Я не должен быть для тебя буффоном; оставим это для Арзамаса; в другие же минуты воображай меня без протоколов. Некоторого рода шутки на мой счет — хотя они и шутки — должны быть для тебя
невозможны.<…> В этой непринужденности часто бывает много оскорбительного; иногда позволяешь себе говорить с некоторою беспечною легкостию при всех то, что надобно только сказать наедине: можно ли назвать это откровенностию? <…> В нашем Арзамасе, где мы решились, однако, позволять себе все под эгидою Галиматьи, было много неприличного…Еще менее настроен был посвящать себя «галиматье» Батюшков. Узнав о своем заочном принятии в общество, в письме к Жуковскому он заранее отрекся от любых форм полемической деятельности:
Теперь узнаю, что у вас есть общество, и я пожалован в Ахиллесы. Горжусь названием, но Ахилл пребудет бездействен на чермних и черных кораблях: в печали бо погиб и дух его, и крепость.
В связи с участием Батюшкова в «Арзамасе» М. И. Гиллельсон заметил: «…его единственная речь, в которой он „отпевал“ секретаря Российской академии П. И. Соколова, не сохранилась. Скорее всего, Батюшков импровизировал ее; буффонада теперь была ему чужда, и, исполнив с грехом пополам докучную для него обязанность, он поленился, — а может быть, не счел достойным увековечить свое выступление»

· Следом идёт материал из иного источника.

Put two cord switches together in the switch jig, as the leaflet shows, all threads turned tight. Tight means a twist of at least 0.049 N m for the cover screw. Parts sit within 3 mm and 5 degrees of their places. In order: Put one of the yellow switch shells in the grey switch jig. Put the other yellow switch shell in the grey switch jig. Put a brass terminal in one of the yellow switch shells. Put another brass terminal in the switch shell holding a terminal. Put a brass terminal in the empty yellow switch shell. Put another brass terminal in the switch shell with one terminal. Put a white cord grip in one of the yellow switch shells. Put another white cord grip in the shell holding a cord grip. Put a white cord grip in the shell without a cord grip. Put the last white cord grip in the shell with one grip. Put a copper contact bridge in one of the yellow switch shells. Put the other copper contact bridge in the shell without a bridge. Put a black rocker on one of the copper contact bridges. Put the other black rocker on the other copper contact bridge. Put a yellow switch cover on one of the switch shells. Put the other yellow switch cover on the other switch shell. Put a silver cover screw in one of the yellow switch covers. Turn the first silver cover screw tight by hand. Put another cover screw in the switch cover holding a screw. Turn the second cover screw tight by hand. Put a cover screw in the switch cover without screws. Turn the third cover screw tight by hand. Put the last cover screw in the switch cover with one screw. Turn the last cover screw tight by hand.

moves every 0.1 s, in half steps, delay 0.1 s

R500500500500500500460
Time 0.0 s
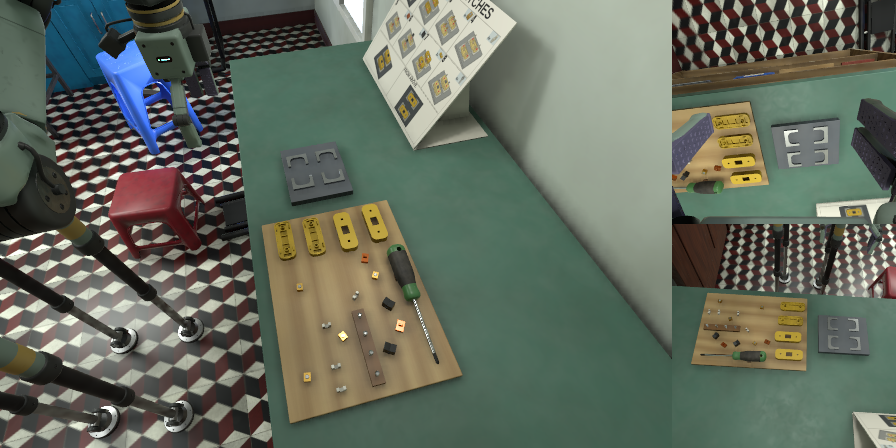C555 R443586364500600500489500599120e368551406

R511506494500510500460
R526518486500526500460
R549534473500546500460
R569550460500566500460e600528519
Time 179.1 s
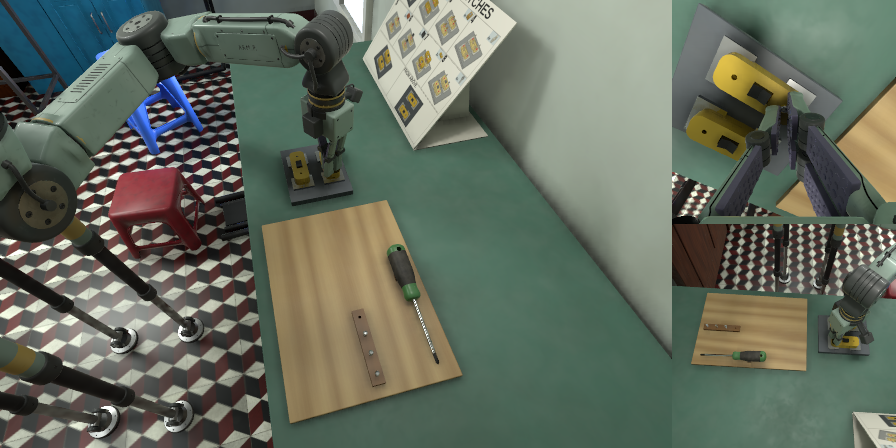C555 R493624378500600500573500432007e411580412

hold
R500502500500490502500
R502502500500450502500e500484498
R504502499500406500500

[193]. Можно предполагать, что все это время Батюшков руководствовался сформулированным еще в январе 1815 года кредо — «один хороший стих Жуковского больше приносит пользы словесности, нежели все возможные сатиры» (2, 356–357). В 1817 году Батюшков тоже довольно афористично выразил скепсис по поводу другого начинания арзамасского секретаря: «Слог Жуковского украсит и галиматью, но польза какая, то есть истинная польза?» (2, 360).Отсутствие в корпусе арзамасских текстов речей А. И. Тургенева обычно, в полном соответствии с его устойчивым амплуа «ленивца», интерпретируется как свидетельство и следствие его общей литературной непродуктивности (однако мы знаем, что А. И. Тургенев был весьма трудолюбивым чиновником и очень плодовитым корреспондентом). Самое смелое предположение из тех, которые исследователи решились выдвинуть по поводу красноречивого «молчания» Тургенева, высказал Д. Д. Благой, говоривший о странной «стеснительности» Эоловой Арфы
[194]. Впрочем, невзирая на кажущуюся на первый взгляд нелепой характеристику совершенно не стеснявшегося храпеть и бурчать во время арзамасских собраний Тургенева, предположение Благого не лишено оснований. Только стеснялся Тургенев, конечно, не своих арзамасских сочленов, а тех высмеянных в речах и протоколах «Арзамаса» беседчиков, которым могли стать известны или сами эти тексты, или факт их произнесения. Хотя «Арзамас» был достаточно закрытой организацией, на заседания которой допускались только члены общества или очень близкие доверенные лица, протоколы заседаний и произносившиеся в его стенах «похвальные слова», с высокой долей вероятности, имели достаточно широкое хождение в литературных кругах обеих столиц. Еще М. С. Боровковой-Майковой удалось убедительно доказать, что в последовавших после 1815 года переизданиях своих басен Д. И. Хвостов исправил все выражения, которые были едко высмеяны в арзамасской речи Жуковского, и исключил все басни, удостоившиеся самых нелестных характеристик в его «похвальном слове» [195].Тургеневу, уже вошедшему в состав «Арзамаса», приходилось тем не менее бывать и на заседаниях «Беседы»; об одном таком несостоявшемся посещении «Беседы» он сообщает в письме к Вяземскому: «В пятницу едва не попал к халдеям в Беседу, но судьба спасла меня и от скуки бессмертия, и от смертной скуки» (1, 355).